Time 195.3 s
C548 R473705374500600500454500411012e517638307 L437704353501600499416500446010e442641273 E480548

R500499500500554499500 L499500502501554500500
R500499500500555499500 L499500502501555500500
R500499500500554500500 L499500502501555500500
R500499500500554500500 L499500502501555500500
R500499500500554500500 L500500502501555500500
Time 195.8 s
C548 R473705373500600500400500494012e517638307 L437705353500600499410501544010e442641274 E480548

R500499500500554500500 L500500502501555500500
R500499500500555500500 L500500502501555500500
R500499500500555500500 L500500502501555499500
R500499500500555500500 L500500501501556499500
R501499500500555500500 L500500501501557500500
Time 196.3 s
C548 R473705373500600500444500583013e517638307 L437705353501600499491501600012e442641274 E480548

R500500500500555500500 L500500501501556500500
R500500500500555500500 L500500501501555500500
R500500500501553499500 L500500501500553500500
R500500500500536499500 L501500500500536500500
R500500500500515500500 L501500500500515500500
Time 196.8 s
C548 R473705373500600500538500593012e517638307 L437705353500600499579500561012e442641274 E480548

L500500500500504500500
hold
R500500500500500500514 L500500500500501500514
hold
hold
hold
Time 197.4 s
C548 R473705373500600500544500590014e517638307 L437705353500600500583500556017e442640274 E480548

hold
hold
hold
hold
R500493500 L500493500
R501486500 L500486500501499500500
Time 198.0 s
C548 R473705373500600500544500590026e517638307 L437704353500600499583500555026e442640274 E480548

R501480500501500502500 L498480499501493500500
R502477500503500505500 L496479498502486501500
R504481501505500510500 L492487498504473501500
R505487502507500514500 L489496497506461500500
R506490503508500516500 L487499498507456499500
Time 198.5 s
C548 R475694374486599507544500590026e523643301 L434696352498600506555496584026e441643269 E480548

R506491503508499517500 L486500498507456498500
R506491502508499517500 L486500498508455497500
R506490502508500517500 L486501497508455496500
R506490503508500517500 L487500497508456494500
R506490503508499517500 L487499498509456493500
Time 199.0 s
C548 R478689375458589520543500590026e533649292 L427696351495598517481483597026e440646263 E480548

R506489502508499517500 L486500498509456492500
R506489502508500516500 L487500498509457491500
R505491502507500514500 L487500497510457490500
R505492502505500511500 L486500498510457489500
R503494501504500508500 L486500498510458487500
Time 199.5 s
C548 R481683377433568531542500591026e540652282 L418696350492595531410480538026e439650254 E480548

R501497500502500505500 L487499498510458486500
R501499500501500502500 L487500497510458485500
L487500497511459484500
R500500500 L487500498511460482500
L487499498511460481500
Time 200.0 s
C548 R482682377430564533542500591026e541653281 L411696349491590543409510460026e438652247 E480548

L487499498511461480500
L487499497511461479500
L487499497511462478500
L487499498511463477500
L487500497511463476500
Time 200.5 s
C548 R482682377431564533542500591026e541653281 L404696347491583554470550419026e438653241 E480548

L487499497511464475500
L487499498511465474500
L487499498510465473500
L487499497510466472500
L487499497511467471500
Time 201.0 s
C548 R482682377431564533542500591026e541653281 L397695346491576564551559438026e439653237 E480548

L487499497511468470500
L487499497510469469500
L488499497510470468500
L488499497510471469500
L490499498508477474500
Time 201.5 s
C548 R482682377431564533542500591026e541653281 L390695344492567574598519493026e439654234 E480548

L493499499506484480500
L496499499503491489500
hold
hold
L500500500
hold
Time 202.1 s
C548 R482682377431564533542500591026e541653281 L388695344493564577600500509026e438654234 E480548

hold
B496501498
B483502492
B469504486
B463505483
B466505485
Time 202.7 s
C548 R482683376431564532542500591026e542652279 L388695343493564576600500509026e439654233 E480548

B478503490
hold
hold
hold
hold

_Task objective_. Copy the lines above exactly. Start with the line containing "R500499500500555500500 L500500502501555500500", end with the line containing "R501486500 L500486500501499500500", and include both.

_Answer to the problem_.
R500499500500555500500 L500500502501555500500
R500499500500555500500 L500500502501555499500
R500499500500555500500 L500500501501556499500
R501499500500555500500 L500500501501557500500
Time 196.3 s
C548 R473705373500600500444500583013e517638307 L437705353501600499491501600012e442641274 E480548

R500500500500555500500 L500500501501556500500
R500500500500555500500 L500500501501555500500
R500500500501553499500 L500500501500553500500
R500500500500536499500 L501500500500536500500
R500500500500515500500 L501500500500515500500
Time 196.8 s
C548 R473705373500600500538500593012e517638307 L437705353500600499579500561012e442641274 E480548

L500500500500504500500
hold
R500500500500500500514 L500500500500501500514
hold
hold
hold
Time 197.4 s
C548 R473705373500600500544500590014e517638307 L437705353500600500583500556017e442640274 E480548

hold
hold
hold
hold
R500493500 L500493500
R501486500 L500486500501499500500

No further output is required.